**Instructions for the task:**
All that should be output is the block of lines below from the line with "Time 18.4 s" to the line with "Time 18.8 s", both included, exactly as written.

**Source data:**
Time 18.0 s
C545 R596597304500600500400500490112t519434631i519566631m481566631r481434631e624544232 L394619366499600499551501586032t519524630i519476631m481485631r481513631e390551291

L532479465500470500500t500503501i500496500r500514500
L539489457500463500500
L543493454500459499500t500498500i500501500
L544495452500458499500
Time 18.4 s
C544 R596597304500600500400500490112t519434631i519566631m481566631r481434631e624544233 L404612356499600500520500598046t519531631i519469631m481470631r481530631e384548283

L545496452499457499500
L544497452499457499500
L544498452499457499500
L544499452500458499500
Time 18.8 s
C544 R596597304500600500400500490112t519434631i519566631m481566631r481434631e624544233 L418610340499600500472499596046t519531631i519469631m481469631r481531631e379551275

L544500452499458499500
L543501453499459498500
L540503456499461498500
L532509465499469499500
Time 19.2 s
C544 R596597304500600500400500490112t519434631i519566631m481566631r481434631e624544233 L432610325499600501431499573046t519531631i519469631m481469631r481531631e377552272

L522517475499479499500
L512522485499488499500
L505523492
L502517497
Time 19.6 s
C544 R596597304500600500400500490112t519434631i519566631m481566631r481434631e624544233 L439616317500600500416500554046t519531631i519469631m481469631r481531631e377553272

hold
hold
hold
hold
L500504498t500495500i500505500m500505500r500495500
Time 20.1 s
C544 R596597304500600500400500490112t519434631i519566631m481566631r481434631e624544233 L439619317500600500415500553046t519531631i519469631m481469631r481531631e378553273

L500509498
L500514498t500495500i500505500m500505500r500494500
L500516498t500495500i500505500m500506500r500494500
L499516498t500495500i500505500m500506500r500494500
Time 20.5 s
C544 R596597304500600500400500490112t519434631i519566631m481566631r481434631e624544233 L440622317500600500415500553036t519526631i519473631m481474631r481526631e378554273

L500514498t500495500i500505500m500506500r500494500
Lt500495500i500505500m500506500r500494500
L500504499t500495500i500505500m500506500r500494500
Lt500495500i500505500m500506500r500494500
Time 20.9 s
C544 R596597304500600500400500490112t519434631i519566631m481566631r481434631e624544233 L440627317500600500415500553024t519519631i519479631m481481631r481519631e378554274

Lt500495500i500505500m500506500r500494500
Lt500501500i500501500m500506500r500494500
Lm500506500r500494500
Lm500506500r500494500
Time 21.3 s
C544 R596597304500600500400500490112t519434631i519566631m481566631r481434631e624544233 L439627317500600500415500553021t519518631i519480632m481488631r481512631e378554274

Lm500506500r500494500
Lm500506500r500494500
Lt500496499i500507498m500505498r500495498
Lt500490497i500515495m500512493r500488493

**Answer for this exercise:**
Time 18.4 s
C544 R596597304500600500400500490112t519434631i519566631m481566631r481434631e624544233 L404612356499600500520500598046t519531631i519469631m481470631r481530631e384548283

L545496452499457499500
L544497452499457499500
L544498452499457499500
L544499452500458499500
Time 18.8 s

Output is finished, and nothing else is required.